Inside the door of the Tropicana there was a man who had been shot, Conlon said. “We saw a gentleman lying there. Two women were helping him and trying to be calm,” she said.

Conlon said she and Lamson shoved their way into an elevator, knowing it was over the weight limit.

“By the grace of God there was a police officer in there,” Conlon said.

The officer, who was from California, told the people in the elevator that if they had nowhere to go they could come to his room to take cover. With many others, Conlon said she and Lamson took cover in the officer’s room where he immediately pulled down the shades and kept everything as dark as possible.

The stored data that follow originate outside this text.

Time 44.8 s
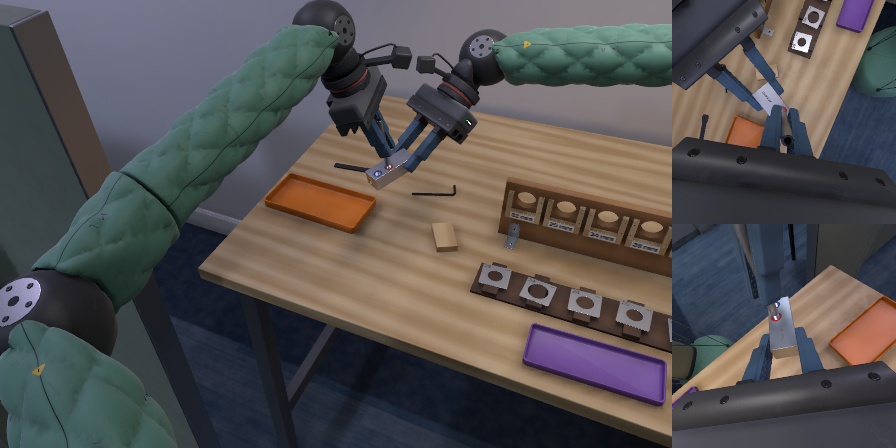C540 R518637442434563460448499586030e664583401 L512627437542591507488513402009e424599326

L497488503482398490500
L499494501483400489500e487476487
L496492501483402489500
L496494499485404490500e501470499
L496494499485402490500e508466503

They turned on the TV intermittently to try to watch the news, but wanted to keep the room as dark as they could. Another police officer who was in the room had a scanner, and kept abreast of the situation, Conlon said.

All of the casinos in the area had been put into lockdown.

“I couldn’t talk, I kind of was emotional,” said Conlon. She had lost her glasses and she couldn’t see very well either. Lamson did most of the communicating with family and friends but Conlon said she spoke to her husband, Terry, who had been asleep back in West Hartford. Because it was after 1 a.m. Eastern time when the shooting started, many people on the East Coast had no idea anything happened until the next morning.

They stayed in the room at the Tropicana for several hours, Conlon said, before they went down to the lobby. Everyone was strip-searched, she said, and kept waiting in the hallway, still in lockdown, while the casino was also thoroughly searched.

Some people who had sought shelter at the Tropicana had lost their shoes, Conlon said. Some of the men had taken off their shirts during the concert because it was such a hot day. The Tropicana gave them sheets and towels as well as water.

At about 4 a.m. they were released, and walked out onto the strip where the scene remained surreal –  people just walking the streets until they could find a cab or a place to go. By then she and Lamson had learned that Stephen Paddock was the shooter, and police had located his girlfriend.

Many of the people who had been at the concert had driven in from California, Conlon said, and eventually were able to get their cars and drive home.

Conlon said she and Lamson had been staying at a timeshare in the Tahiti Suites, about two miles away. Their two friends, however, were staying at the Excalibur. “We were trying to get in touch with our other girlfriends, to get to our other girlfriends at the Excalibur,” Conlon said.

They spoke to them by phone, but the Excalibur was still in lockdown mode and they couldn’t go there. Conlon said there was rumor of a bomb in front of the Luxor, the resort adjacent to Mandalay Bay which is right next door to the Excalibur.

At about 5 a.m., Conlon said that she and Lamson finally returned to the Tahiti Suites.

Conlon said that when she arrived at the concert, she never thought to look for the exits, for an escape route. “To be honest, when it started I just looked up and thought it was so beautiful,” she said.

“When [I heard gunfire], I grabbed Chelsea’s hand. I’m a fellow runner. I just dragged her and said we had to get out of here,” Conlon said. “As soon as it started I just knew we had to get away.”

Anderson and Gagliardi left Las Vegas Monday morning, on their originally-scheduled flight back to Bradley Airport. They were home Monday afternoon.

Conlon said she and Lamson had planned to stay another day and will return on Tuesday as scheduled.

Conlon had an extra pair of glasses in her suitcase so she can see again. They planned to spend Monday afternoon chilling out, breathing deeply, and sitting by the pool, thankful that they escaped safely.